Students asked for it, Campus Dining delivered!
The atmosphere was festive at the grand opening of Island Soul, the new Caribbean and Southern food concept at Union Commons. Although the sounds of lively Caribbean music echoed at the Union, the students’ cheers were even louder when the name of the station, which was determined by student input, was finally revealed. Randy Ferguson ’16 and his fellow students from the Caribbean Student Association, Phi Delta Psi Fraternity Inc. and the Student African American Brotherhood unveiled the name and cut the ribbon, making Island Soul official.
“I am so proud of the students from the various cultural student groups who collaborated with Campus Dining, the Faculty Student Association (FSA) and the Office of Multicultural Affairs to develop the concept, recommend ethnic recipes and help judge the student contest,” said Cheryl Chambers, Associate Dean for Multicultural Affairs.
A Taste of Home
After last spring’s successful Caribbean Cook-off competition, students longed for a dedicated station where they could enjoy authentic homemade flavors from Caribbean and Southern cuisines. Last December, Campus Dining met with several student groups to discuss the development of a Caribbean and Southern food concept.
“Island Soul was a long time coming that was needed in Stony Brook. Especially for the Black community, we needed something that we can relate to when it comes to food,” stated Ferguson, President for Student African American Brotherhood Chapter of Stony Brook University. “Campus Dining was open to the idea of having the Caribbean spot in the Union. It happened and became successful, and it will be an important venue that will go down in the history of Stony Brook.”

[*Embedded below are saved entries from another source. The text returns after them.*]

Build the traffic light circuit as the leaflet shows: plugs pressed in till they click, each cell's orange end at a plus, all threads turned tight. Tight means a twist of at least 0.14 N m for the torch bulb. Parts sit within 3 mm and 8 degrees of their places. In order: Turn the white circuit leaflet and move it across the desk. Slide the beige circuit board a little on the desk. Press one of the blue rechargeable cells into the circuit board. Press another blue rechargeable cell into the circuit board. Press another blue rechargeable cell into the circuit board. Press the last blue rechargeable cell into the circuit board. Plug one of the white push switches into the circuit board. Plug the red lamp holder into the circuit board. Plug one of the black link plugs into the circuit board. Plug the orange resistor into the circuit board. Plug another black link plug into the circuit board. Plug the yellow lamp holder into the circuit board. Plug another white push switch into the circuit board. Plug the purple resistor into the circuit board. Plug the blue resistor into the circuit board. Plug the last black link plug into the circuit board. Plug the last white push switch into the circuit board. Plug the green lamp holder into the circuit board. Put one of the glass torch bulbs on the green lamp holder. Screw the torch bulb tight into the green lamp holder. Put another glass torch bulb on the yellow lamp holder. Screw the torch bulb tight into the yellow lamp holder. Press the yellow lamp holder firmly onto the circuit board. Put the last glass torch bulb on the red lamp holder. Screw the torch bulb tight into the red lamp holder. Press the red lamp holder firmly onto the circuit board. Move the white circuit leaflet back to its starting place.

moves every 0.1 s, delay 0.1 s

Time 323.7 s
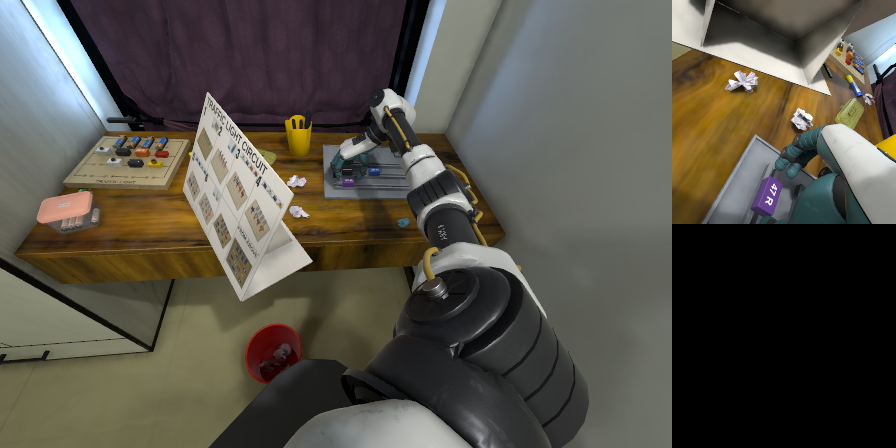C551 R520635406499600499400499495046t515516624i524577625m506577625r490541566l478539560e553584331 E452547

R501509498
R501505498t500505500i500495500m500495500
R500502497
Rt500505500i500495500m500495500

Created by Students for Students
To ensure the spice and flavors of the station were as close to home as possible, the food offerings needed to be not only tasty, but also authentic and affordable, so the students collaborated with Campus Dining to select the type of dishes that should be included. They even suggested restaurants in the NYC metro area where Campus Dining could research the flavors they were looking for.

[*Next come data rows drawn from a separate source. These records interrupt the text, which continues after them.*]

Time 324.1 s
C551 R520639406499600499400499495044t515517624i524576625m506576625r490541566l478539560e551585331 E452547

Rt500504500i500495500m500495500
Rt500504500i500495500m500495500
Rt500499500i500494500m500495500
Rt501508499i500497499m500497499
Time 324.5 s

With this information, Campus Dining created a menu that includes different favorite dishes from the Caribbean and Southern cuisines. Ferguson’s Caribbean Cook-off winning recipe, Jerk Chicken and Rasta Pasta, is also one of the dishes featured in Island Soul.
On Monday, Wednesday and Friday, Caribbean cuisine is featured with favorites such as:
- Curry chicken
- Puerto Rican tostones
- Cuban-style pork
On Tuesdays and Thursdays, Southern cuisine dishes offer:
- Fried chicken
- Black eyed peas
- Collard greens
- Jerk cornbread
- Southern biscuits
- Shrimp and grits
“We are excited about this new offering especially because it was based on student feedback and we worked hand in hand with the students,” said Gretchen Favors, General Manager at the Union Commons. “As we continue to bring student suggestions to campus dining, we encourage them to reach out to us either in person or by submitting a comment on the website or texting TellSBUEats comments to 82257.”
“The creation of Island Soul was a great collaborative process between students and the University that we are definitely looking to replicate in the near future, which began with a cooking competition last spring,” said Tim Ecklund, Dean of Students. Campus Dining is collaborating with other student groups to plan another cooking competition this spring semester. “We’ll be announcing more details in the upcoming weeks,” said Ecklund.